GPT-4's Hidden Cost: Is Your Language Pricing You Out of AI Innovation?
The remarkable abilities of GPT-4 have sparked a surge of businesses incorporating its APIs into their own products. From virtual assistants and chatbots to content creators and natural language processing tools, GPT-4 has become a flexible cornerstone for innovation. However, for numerous businesses, the dream of prospering with GPT-4 technology is dimmed by the reality of escalating costs.
Consider AI Dungeon, a widely enjoyed text-based role-playing game originally powered by the older language model from OpenAI - GPT-3. As the user base expanded, so did the company's expenditures, approaching $200,000 per month in 2021. To reduce costs, the company behind AI Dungeon, Latitude, switched to AI21 Labs' more cost-effective language software, which brought their monthly expenses down to under $100,000. This transition highlights the hurdles smaller enterprises face when building their businesses around OpenAI APIs—especially if they opt for the latest GPT-4, which can cost anywhere from 10 to 100 times more than GPT-3.
The pricing model for GPT services relies on the size of the input prompt and the generated response. Interestingly, the measurement is not in characters, as one might assume, but rather in tokens. In the case of GPT-4, the cost is $0.03 per 1,000 input tokens and $0.06 per 1,000 output tokens. But what exactly are tokens?
Tokens are elemental parts of words identified by GPT. The input text is divided into tokens, and GPT generates a response by adding new tokens to the input. GPT-4 utilizes a dictionary of 100,000 tokens known as CL100K. Some tokens correspond to entire words, typically English words. For example words “formula”, “interior” and “council” are just 1 token. Other tokens may represent a few letters or just one letter, and often, a token may even encompass only part of a single character, particularly for non-Latin characters.
The token-centric pricing framework inherently places businesses working with non-English languages at a disadvantage. This is because the cost of processing a standard A4 page of text relies on the number of tokens it contains, which varies significantly depending on the alphabet and language used in the text. Given that the tokens in CL100K were largely developed based on English texts, it's no surprise that languages utilizing non-Latin characters or completely different alphabets face additional challenges.
To shed light on this issue, I embarked on an experiment. I chose a collection of widely translated Wikipedia articles and employed the CL100K tokenizer to determine the average number of characters per token for each language. This allowed me to evaluate the cost overhead for each language when processing an equivalent number of characters as in English. You can find the results of this analysis in the accompanying chart.
The disparity in overhead costs for different languages is quite noteworthy. When examining French and Spanish texts, we see the most modest cost increases, hovering around 30-31%. However, the situation worsens for speakers of other languages. Turkish users, for instance, are faced with a substantial 67% penalty.
As we delve into the realm of Slavic languages, the disparities become even more pronounced. Croatian fares the best, albeit with a 72% cost increase, while Polish users are burdened with an 82% hike. For those utilizing Cyrillic-based languages such as Russian, Ukrainian, and Bulgarian, costs more than double that of English.

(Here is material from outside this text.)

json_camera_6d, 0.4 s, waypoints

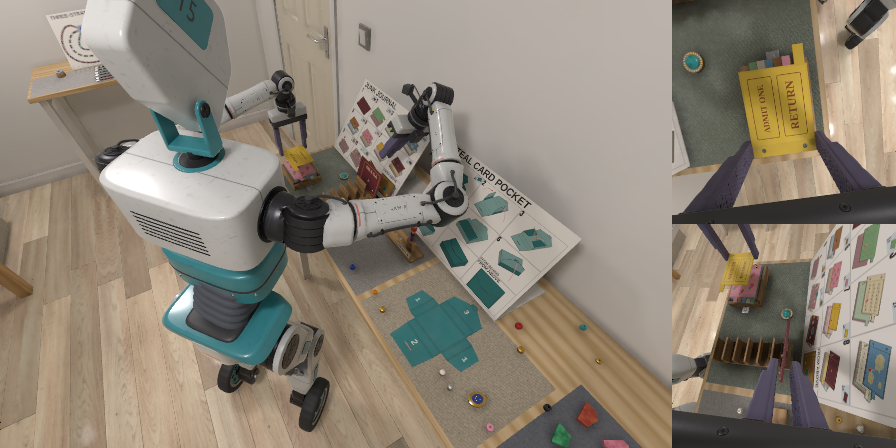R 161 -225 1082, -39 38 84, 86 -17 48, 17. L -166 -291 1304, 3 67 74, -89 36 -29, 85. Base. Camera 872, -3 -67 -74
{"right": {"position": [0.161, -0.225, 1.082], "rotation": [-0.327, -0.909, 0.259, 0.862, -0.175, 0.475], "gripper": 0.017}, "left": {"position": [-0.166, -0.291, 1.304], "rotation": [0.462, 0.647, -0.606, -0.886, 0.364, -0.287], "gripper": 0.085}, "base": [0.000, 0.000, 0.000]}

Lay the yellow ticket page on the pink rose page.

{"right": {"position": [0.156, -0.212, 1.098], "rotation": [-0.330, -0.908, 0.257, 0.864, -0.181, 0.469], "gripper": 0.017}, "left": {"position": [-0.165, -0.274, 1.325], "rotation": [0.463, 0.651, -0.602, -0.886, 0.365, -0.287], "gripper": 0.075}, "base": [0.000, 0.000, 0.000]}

Yet, even more astonishing cost increases await those who adopt Hebrew, Hindi, Korean, or Japanese. Businesses employing these languages will find themselves charged a staggering 3.2 to 4.2 times more than their English text counterparts.
And finally, we arrive at the Armenian, and Burmese languages, where the cost differential is simply prohibitive. The increase in expense for these languages is an astounding 7 times greater than that of English.
Considering these findings, we must recognize GPT-4's hidden cost for processing non-English texts. This significant disparity risks creating barriers to entry for smaller firms, particularly those using non-Latin-based languages. As AI technologies, like GPT-4, become essential in our interconnected world, it is vital to ensure their accessibility and affordability for businesses across linguistic backgrounds, fostering more equitable AI-driven innovation in global markets.
To address this issue, OpenAI could consider moving away from tokens and reverting to a more intuitive character-based model, which would offer the added benefit of greater cost predictability. Currently, predicting GPT-4 service usage costs is difficult, as tokenization isn't as straightforward as counting characters. Furthermore, OpenAI and other AI developers ought to prioritize diversifying their training data to ensure adequate representation of non-English languages. This would not only enhance AI model performance in non-English contexts but also lower token costs for businesses operating in those languages.
As GPT-4 and similar technologies continue to revolutionize industries worldwide, it is crucial that we remain vigilant in identifying and addressing potential inequalities in AI adoption. By promoting inclusivity and fairness in AI technologies, we can ensure that businesses worldwide can reap the benefits of AI-driven innovation without being weighed down by a hidden price tag.